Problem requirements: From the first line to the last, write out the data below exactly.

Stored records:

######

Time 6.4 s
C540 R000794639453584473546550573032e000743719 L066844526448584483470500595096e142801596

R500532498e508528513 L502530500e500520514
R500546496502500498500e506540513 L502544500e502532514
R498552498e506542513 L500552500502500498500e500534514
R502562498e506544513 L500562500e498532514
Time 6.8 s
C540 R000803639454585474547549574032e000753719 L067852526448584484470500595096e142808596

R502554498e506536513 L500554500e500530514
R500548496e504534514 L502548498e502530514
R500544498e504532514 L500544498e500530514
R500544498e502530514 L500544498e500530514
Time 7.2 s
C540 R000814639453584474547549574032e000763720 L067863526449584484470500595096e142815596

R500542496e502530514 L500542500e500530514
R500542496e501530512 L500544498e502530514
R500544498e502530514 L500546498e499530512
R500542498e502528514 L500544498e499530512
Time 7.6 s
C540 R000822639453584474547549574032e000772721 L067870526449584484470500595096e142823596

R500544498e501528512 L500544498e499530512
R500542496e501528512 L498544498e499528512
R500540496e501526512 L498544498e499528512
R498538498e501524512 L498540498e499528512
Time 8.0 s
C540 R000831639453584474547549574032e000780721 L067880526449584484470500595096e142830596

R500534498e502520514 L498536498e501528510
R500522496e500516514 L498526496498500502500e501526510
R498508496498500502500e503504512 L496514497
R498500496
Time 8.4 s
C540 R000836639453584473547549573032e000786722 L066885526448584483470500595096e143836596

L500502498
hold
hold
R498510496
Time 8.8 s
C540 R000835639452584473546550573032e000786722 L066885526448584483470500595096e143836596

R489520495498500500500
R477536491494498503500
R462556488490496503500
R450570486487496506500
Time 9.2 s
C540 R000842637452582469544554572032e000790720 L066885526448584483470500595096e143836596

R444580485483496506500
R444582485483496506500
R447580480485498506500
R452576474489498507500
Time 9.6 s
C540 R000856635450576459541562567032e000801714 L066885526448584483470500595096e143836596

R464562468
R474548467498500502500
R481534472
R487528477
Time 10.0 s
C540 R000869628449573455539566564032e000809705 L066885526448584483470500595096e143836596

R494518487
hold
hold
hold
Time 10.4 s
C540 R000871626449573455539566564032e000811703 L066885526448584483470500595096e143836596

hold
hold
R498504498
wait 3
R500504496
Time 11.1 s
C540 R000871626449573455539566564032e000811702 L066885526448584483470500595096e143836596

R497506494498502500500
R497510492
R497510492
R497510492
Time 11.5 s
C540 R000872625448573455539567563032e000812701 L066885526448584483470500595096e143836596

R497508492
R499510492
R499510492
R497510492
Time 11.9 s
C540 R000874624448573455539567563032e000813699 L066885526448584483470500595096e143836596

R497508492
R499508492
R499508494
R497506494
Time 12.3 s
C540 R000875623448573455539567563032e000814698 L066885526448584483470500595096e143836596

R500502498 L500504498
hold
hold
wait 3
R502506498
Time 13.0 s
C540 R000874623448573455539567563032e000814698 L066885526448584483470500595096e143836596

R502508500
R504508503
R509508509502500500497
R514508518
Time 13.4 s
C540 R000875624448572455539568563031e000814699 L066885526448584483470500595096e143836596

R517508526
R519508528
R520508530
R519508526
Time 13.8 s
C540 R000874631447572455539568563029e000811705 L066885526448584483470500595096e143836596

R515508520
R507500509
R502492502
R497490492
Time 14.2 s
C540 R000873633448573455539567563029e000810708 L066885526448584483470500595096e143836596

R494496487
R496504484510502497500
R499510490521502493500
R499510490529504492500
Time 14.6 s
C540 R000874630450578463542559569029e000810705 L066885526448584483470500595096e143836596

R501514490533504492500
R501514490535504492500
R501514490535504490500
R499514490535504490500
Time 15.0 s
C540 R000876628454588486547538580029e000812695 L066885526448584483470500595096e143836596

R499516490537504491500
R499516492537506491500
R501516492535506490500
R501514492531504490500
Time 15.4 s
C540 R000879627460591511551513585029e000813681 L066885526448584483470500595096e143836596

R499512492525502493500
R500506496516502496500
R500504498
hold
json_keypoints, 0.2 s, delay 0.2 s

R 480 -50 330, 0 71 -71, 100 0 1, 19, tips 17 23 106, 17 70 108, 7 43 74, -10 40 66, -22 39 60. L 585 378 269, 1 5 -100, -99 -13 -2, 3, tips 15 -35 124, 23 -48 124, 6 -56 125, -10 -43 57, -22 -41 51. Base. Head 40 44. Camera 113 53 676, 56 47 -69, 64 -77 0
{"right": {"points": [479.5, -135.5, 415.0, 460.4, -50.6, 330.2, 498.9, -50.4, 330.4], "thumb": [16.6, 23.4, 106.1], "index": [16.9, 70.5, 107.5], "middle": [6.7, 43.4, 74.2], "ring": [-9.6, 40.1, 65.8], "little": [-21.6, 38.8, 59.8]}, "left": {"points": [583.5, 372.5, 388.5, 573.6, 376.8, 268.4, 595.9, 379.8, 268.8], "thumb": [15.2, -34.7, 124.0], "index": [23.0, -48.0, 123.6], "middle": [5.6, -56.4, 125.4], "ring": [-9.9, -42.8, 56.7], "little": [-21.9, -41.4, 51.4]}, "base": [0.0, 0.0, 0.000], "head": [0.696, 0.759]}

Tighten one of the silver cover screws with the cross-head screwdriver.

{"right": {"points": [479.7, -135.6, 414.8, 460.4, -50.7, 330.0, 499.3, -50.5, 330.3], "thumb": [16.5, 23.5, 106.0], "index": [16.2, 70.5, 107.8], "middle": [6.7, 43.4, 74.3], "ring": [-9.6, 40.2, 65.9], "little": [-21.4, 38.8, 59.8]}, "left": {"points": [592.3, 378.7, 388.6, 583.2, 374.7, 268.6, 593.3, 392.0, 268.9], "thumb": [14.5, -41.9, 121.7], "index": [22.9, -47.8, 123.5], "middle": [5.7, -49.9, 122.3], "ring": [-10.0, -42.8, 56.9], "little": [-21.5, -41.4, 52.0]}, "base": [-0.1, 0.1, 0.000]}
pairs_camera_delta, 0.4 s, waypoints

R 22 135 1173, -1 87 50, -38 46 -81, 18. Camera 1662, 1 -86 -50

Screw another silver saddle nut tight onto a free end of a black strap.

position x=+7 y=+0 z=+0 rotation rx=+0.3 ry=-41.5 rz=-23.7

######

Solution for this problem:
Time 6.4 s
C540 R000794639453584473546550573032e000743719 L066844526448584483470500595096e142801596

R500532498e508528513 L502530500e500520514
R500546496502500498500e506540513 L502544500e502532514
R498552498e506542513 L500552500502500498500e500534514
R502562498e506544513 L500562500e498532514
Time 6.8 s
C540 R000803639454585474547549574032e000753719 L067852526448584484470500595096e142808596

R502554498e506536513 L500554500e500530514
R500548496e504534514 L502548498e502530514
R500544498e504532514 L500544498e500530514
R500544498e502530514 L500544498e500530514
Time 7.2 s
C540 R000814639453584474547549574032e000763720 L067863526449584484470500595096e142815596

R500542496e502530514 L500542500e500530514
R500542496e501530512 L500544498e502530514
R500544498e502530514 L500546498e499530512
R500542498e502528514 L500544498e499530512
Time 7.6 s
C540 R000822639453584474547549574032e000772721 L067870526449584484470500595096e142823596

R500544498e501528512 L500544498e499530512
R500542496e501528512 L498544498e499528512
R500540496e501526512 L498544498e499528512
R498538498e501524512 L498540498e499528512
Time 8.0 s
C540 R000831639453584474547549574032e000780721 L067880526449584484470500595096e142830596

R500534498e502520514 L498536498e501528510
R500522496e500516514 L498526496498500502500e501526510
R498508496498500502500e503504512 L496514497
R498500496
Time 8.4 s
C540 R000836639453584473547549573032e000786722 L066885526448584483470500595096e143836596

L500502498
hold
hold
R498510496
Time 8.8 s
C540 R000835639452584473546550573032e000786722 L066885526448584483470500595096e143836596

R489520495498500500500
R477536491494498503500
R462556488490496503500
R450570486487496506500
Time 9.2 s
C540 R000842637452582469544554572032e000790720 L066885526448584483470500595096e143836596

R444580485483496506500
R444582485483496506500
R447580480485498506500
R452576474489498507500
Time 9.6 s
C540 R000856635450576459541562567032e000801714 L066885526448584483470500595096e143836596

R464562468
R474548467498500502500
R481534472
R487528477
Time 10.0 s
C540 R000869628449573455539566564032e000809705 L066885526448584483470500595096e143836596

R494518487
hold
hold
hold
Time 10.4 s
C540 R000871626449573455539566564032e000811703 L066885526448584483470500595096e143836596

hold
hold
R498504498
wait 3
R500504496
Time 11.1 s
C540 R000871626449573455539566564032e000811702 L066885526448584483470500595096e143836596

R497506494498502500500
R497510492
R497510492
R497510492
Time 11.5 s
C540 R000872625448573455539567563032e000812701 L066885526448584483470500595096e143836596

R497508492
R499510492
R499510492
R497510492
Time 11.9 s
C540 R000874624448573455539567563032e000813699 L066885526448584483470500595096e143836596

R497508492
R499508492
R499508494
R497506494
Time 12.3 s
C540 R000875623448573455539567563032e000814698 L066885526448584483470500595096e143836596

R500502498 L500504498
hold
hold
wait 3
R502506498
Time 13.0 s
C540 R000874623448573455539567563032e000814698 L066885526448584483470500595096e143836596

R502508500
R504508503
R509508509502500500497
R514508518
Time 13.4 s
C540 R000875624448572455539568563031e000814699 L066885526448584483470500595096e143836596

R517508526
R519508528
R520508530
R519508526
Time 13.8 s
C540 R000874631447572455539568563029e000811705 L066885526448584483470500595096e143836596

R515508520
R507500509
R502492502
R497490492
Time 14.2 s
C540 R000873633448573455539567563029e000810708 L066885526448584483470500595096e143836596

R494496487
R496504484510502497500
R499510490521502493500
R499510490529504492500
Time 14.6 s
C540 R000874630450578463542559569029e000810705 L066885526448584483470500595096e143836596

R501514490533504492500
R501514490535504492500
R501514490535504490500
R499514490535504490500
Time 15.0 s
C540 R000876628454588486547538580029e000812695 L066885526448584483470500595096e143836596

R499516490537504491500
R499516492537506491500
R501516492535506490500
R501514492531504490500
Time 15.4 s
C540 R000879627460591511551513585029e000813681 L066885526448584483470500595096e143836596

R499512492525502493500
R500506496516502496500
R500504498
hold
json_keypoints, 0.2 s, delay 0.2 s

R 480 -50 330, 0 71 -71, 100 0 1, 19, tips 17 23 106, 17 70 108, 7 43 74, -10 40 66, -22 39 60. L 585 378 269, 1 5 -100, -99 -13 -2, 3, tips 15 -35 124, 23 -48 124, 6 -56 125, -10 -43 57, -22 -41 51. Base. Head 40 44. Camera 113 53 676, 56 47 -69, 64 -77 0
{"right": {"points": [479.5, -135.5, 415.0, 460.4, -50.6, 330.2, 498.9, -50.4, 330.4], "thumb": [16.6, 23.4, 106.1], "index": [16.9, 70.5, 107.5], "middle": [6.7, 43.4, 74.2], "ring": [-9.6, 40.1, 65.8], "little": [-21.6, 38.8, 59.8]}, "left": {"points": [583.5, 372.5, 388.5, 573.6, 376.8, 268.4, 595.9, 379.8, 268.8], "thumb": [15.2, -34.7, 124.0], "index": [23.0, -48.0, 123.6], "middle": [5.6, -56.4, 125.4], "ring": [-9.9, -42.8, 56.7], "little": [-21.9, -41.4, 51.4]}, "base": [0.0, 0.0, 0.000], "head": [0.696, 0.759]}

Tighten one of the silver cover screws with the cross-head screwdriver.

{"right": {"points": [479.7, -135.6, 414.8, 460.4, -50.7, 330.0, 499.3, -50.5, 330.3], "thumb": [16.5, 23.5, 106.0], "index": [16.2, 70.5, 107.8], "middle": [6.7, 43.4, 74.3], "ring": [-9.6, 40.2, 65.9], "little": [-21.4, 38.8, 59.8]}, "left": {"points": [592.3, 378.7, 388.6, 583.2, 374.7, 268.6, 593.3, 392.0, 268.9], "thumb": [14.5, -41.9, 121.7], "index": [22.9, -47.8, 123.5], "middle": [5.7, -49.9, 122.3], "ring": [-10.0, -42.8, 56.9], "little": [-21.5, -41.4, 52.0]}, "base": [-0.1, 0.1, 0.000]}
pairs_camera_delta, 0.4 s, waypoints

R 22 135 1173, -1 87 50, -38 46 -81, 18. Camera 1662, 1 -86 -50

Screw another silver saddle nut tight onto a free end of a black strap.

position x=+7 y=+0 z=+0 rotation rx=+0.3 ry=-41.5 rz=-23.7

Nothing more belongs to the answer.